Book Read Free

The Tenth Song

Page 30

by Ragen, Naomi


  “No, I didn’t care.” She shrugged. “Maybe this will surprise you a little, darling, but I’ve been through something myself these last few months, Kayla dear. And before that, with your father’s cancer. I’ve learned about loss, and about limits. I always did what I thought was best for you. But I was ready to let go, to let you make the worst mistake of your life, if that’s what it turned out to be. I wasn’t coming out here to rescue you.”

  “So, all those things you told me when you first came . . .”

  “That’s what your father wanted me to say to you. That was my job. To get you to come back.”

  “Then I’m confused. You did a very bad job!”

  “I had pity on you. And your father will never forgive me for it. I betrayed him.”

  “What do you mean?”

  “He expected me to get you and myself on the next plane back. I told him it wasn’t going to happen. I guess that’s why he sent Seth. I guess he thought Seth would have more of an incentive. Does he?”

  “What’s that supposed to mean?”

  “Does he really want you back? And do you want him back? Is it love? Or is it just pride, power, jealousy, fear of poverty?”

  “He says he wants me back.”

  “Do you believe him?”

  “Why shouldn’t I?”

  “I don’t know. It’s like those photos of smiling people. If you cover their mouths, can you see the smile in their eyes? How deep does it all go?”

  “I have no idea what you’re talking about,” she said petulantly.

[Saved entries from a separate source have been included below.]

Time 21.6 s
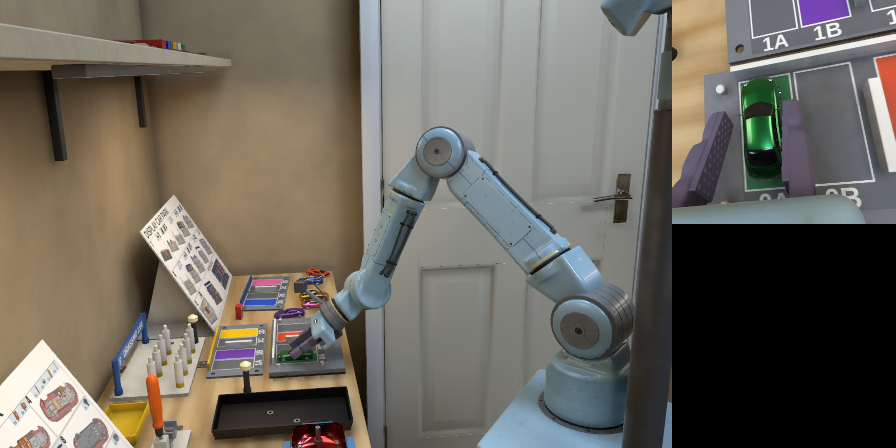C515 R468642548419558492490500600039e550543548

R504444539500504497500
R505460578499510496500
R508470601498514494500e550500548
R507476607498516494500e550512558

  “Oh, your pride is hurt at the very thought that your fiancé might be faking it.”

  “I can’t believe this! You were the one who was skywriting about this engagement! He was your dream son-in-law! The CEO of your nachas factory.”

  “Maybe I’ve gotten over waving my achievements like a flag to win the approval of a bunch of hypocrites who proved they could turn against me on a dime,” she said bitterly. “Look, don’t get me wrong. I am extremely grateful to Seth for how he’s helped your father with this case. I understand he’s done some incredible research that might just turn the whole thing around. It was amazingly generous to invest his precious time like that . . .”

  “Oh, whoa, wait a minute. Who told you that?”

  “Your father. The lawyers say the information Seth came up with is all true and could make a world of difference.”

  “Really . . . ?” Her heart leapt.

  “Kayla, my dear, your life is your own. But if you are interested in my opinion, I’d be happy to share it with you.”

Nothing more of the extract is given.